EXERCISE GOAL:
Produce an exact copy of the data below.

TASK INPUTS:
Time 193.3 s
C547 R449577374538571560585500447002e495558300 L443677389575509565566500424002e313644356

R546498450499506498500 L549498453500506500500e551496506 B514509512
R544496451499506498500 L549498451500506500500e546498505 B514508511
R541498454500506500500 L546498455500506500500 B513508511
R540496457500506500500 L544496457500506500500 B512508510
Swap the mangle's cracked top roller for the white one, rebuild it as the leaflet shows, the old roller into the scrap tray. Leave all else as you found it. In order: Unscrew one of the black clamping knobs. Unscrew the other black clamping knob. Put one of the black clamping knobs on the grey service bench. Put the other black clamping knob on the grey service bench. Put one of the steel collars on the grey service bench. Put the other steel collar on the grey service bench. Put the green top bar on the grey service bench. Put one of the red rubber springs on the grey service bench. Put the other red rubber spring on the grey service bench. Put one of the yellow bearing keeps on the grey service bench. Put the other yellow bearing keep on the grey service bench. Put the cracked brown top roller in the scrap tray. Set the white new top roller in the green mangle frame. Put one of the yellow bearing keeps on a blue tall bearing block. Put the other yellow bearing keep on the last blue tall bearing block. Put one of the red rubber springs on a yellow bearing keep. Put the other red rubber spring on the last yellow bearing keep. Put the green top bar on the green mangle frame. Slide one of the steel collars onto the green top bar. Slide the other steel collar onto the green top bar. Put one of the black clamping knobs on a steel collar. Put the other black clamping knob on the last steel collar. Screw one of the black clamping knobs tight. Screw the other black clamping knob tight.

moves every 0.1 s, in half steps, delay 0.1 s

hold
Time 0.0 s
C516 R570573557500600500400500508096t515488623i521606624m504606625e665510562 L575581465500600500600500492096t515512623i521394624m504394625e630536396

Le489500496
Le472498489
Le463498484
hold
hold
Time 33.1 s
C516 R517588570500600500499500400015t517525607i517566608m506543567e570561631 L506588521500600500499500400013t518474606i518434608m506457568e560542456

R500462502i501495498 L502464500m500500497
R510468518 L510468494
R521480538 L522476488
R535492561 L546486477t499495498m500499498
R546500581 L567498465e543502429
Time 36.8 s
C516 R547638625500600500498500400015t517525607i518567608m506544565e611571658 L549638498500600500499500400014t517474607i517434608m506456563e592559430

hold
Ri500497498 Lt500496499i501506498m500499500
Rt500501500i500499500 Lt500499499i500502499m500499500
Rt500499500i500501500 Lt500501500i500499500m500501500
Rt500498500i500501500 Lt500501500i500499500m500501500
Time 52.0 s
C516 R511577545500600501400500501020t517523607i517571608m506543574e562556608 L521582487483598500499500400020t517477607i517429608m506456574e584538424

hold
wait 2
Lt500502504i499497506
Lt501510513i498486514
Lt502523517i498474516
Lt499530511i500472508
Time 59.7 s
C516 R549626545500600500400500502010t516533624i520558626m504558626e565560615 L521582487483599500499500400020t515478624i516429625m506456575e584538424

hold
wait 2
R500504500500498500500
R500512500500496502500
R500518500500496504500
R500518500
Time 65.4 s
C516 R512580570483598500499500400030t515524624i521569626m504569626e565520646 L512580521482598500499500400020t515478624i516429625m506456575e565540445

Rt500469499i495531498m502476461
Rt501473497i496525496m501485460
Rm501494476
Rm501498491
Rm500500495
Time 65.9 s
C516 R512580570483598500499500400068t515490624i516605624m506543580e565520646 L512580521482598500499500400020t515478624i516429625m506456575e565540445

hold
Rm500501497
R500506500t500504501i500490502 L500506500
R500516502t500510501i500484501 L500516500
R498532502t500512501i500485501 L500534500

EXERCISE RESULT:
Time 193.3 s
C547 R449577374538571560585500447002e495558300 L443677389575509565566500424002e313644356

R546498450499506498500 L549498453500506500500e551496506 B514509512
R544496451499506498500 L549498451500506500500e546498505 B514508511
R541498454500506500500 L546498455500506500500 B513508511
R540496457500506500500 L544496457500506500500 B512508510
Swap the mangle's cracked top roller for the white one, rebuild it as the leaflet shows, the old roller into the scrap tray. Leave all else as you found it. In order: Unscrew one of the black clamping knobs. Unscrew the other black clamping knob. Put one of the black clamping knobs on the grey service bench. Put the other black clamping knob on the grey service bench. Put one of the steel collars on the grey service bench. Put the other steel collar on the grey service bench. Put the green top bar on the grey service bench. Put one of the red rubber springs on the grey service bench. Put the other red rubber spring on the grey service bench. Put one of the yellow bearing keeps on the grey service bench. Put the other yellow bearing keep on the grey service bench. Put the cracked brown top roller in the scrap tray. Set the white new top roller in the green mangle frame. Put one of the yellow bearing keeps on a blue tall bearing block. Put the other yellow bearing keep on the last blue tall bearing block. Put one of the red rubber springs on a yellow bearing keep. Put the other red rubber spring on the last yellow bearing keep. Put the green top bar on the green mangle frame. Slide one of the steel collars onto the green top bar. Slide the other steel collar onto the green top bar. Put one of the black clamping knobs on a steel collar. Put the other black clamping knob on the last steel collar. Screw one of the black clamping knobs tight. Screw the other black clamping knob tight.

moves every 0.1 s, in half steps, delay 0.1 s

hold
Time 0.0 s
C516 R570573557500600500400500508096t515488623i521606624m504606625e665510562 L575581465500600500600500492096t515512623i521394624m504394625e630536396

Le489500496
Le472498489
Le463498484
hold
hold
Time 33.1 s
C516 R517588570500600500499500400015t517525607i517566608m506543567e570561631 L506588521500600500499500400013t518474606i518434608m506457568e560542456

R500462502i501495498 L502464500m500500497
R510468518 L510468494
R521480538 L522476488
R535492561 L546486477t499495498m500499498
R546500581 L567498465e543502429
Time 36.8 s
C516 R547638625500600500498500400015t517525607i518567608m506544565e611571658 L549638498500600500499500400014t517474607i517434608m506456563e592559430

hold
Ri500497498 Lt500496499i501506498m500499500
Rt500501500i500499500 Lt500499499i500502499m500499500
Rt500499500i500501500 Lt500501500i500499500m500501500
Rt500498500i500501500 Lt500501500i500499500m500501500
Time 52.0 s
C516 R511577545500600501400500501020t517523607i517571608m506543574e562556608 L521582487483598500499500400020t517477607i517429608m506456574e584538424

hold
wait 2
Lt500502504i499497506
Lt501510513i498486514
Lt502523517i498474516
Lt499530511i500472508
Time 59.7 s
C516 R549626545500600500400500502010t516533624i520558626m504558626e565560615 L521582487483599500499500400020t515478624i516429625m506456575e584538424

hold
wait 2
R500504500500498500500
R500512500500496502500
R500518500500496504500
R500518500
Time 65.4 s
C516 R512580570483598500499500400030t515524624i521569626m504569626e565520646 L512580521482598500499500400020t515478624i516429625m506456575e565540445

Rt500469499i495531498m502476461
Rt501473497i496525496m501485460
Rm501494476
Rm501498491
Rm500500495
Time 65.9 s
C516 R512580570483598500499500400068t515490624i516605624m506543580e565520646 L512580521482598500499500400020t515478624i516429625m506456575e565540445

hold
Rm500501497
R500506500t500504501i500490502 L500506500
R500516502t500510501i500484501 L500516500
R498532502t500512501i500485501 L500534500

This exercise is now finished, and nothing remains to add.